The taxpayer has made no claim that any publisher or distributor has ceased to deal with it since it acquired the former distributors. Rather, it claims that the purchase price for the various acquisitions was somehow derived from the distribution of particular titles, a large number of which (70%) have since been discontinued. No data has been submitted to indicate whether discontinued titles have been replaced by other titles or offset by a larger volume in the remaining titles, supplied by the same publishers and distributors. Since the taxpayer has not indicated that the cancellation of titles actually decreases the value of its relationships with the national distributors, the fact that titles have been discontinued cannot provide a basis for estimating the useful life of those relationships.
The taxpayer contends that no good will ever existed (and so could not be purchased) because the companies acquired were "sick" companies.
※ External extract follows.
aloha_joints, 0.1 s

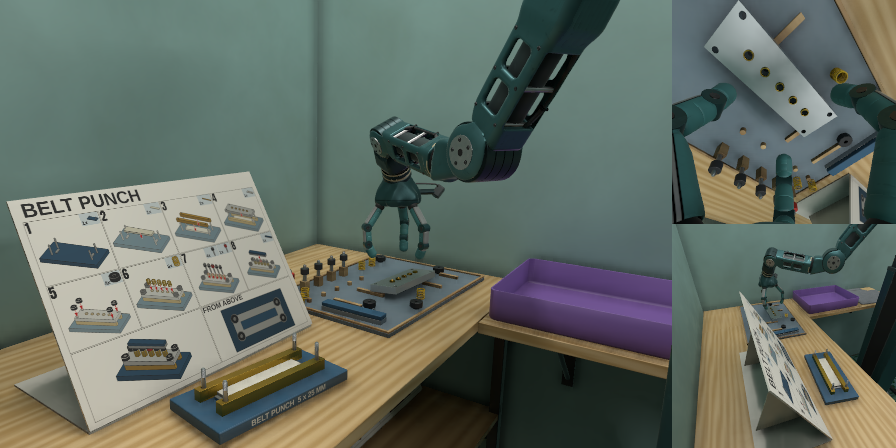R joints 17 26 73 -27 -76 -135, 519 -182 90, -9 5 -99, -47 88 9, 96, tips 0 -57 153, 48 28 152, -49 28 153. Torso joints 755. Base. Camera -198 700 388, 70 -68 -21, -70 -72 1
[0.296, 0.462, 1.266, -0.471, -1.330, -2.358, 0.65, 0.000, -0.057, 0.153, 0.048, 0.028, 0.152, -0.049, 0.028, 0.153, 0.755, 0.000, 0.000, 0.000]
He cites no authority for the proposition that good will cannot exist in an ailing company. That good will can exist in financially ailing companies, see General Television v. United States, 449 F. Supp. 609, 40 A.F.T.R. 2d 77-5926 (D. Minn. 1977), aff'd, 598 F.2d 1148 (8th Cir. 1979) (subscriber lists from an unprofitable company constituted good will).
In Commissioner v. Seaboard Finance Co., 367 F.2d 646 (9th Cir. 1966), the court listed the following as "going concern value" or good will:
1. Customer renewals;
2. New business acquired from existing customers;
3. New business acquired from former customers;
4. The ability to avoid start-up costs by stepping into the seller's shoes;
5. Customer structure.
The taxpayer here purchased nothing more than "the ability to avoid start-up costs by stepping into the seller's shoes," replacing the seller as the local distributor with whom the national distributors were likely to deal.
Finally, the taxpayer claims that the allocation of amounts to good will in the sale contracts was inadvertent and simply a routine "boiler plate" allocation. He asks the Court to disregard the terms of the contract for the reason that these terms were not bargained for.
"Strong proof" of a different intent is required before the court will go beyond the terms of a written contract. Ullman v. Commissioner, 264 F.2d 305 (2d Cir. 1959). The Third Circuit has gone even further, requiring that a taxpayer present evidence that would be sufficient, in an action between the parties, to alter the terms of the contract (i.e., fraud, duress, or mistake), before it will alter the tax consequences of that contract. Commissioner v. Danielson, 378 F.2d 771 (3d Cir. 1967). Under either standard, the taxpayer has given no indication that such proof exists. On the contrary, during his oral argument taxpayer's counsel argued persuasively that the terms of the contracts were carefully negotiated, thus belying any claim that the allocations to good will were inadvertent.
In sum, I find nothing in the record to warrant a finding of a genuine issue of fact which would lead to a denial of the government's motion for summary judgment. That motion is, therefore, granted.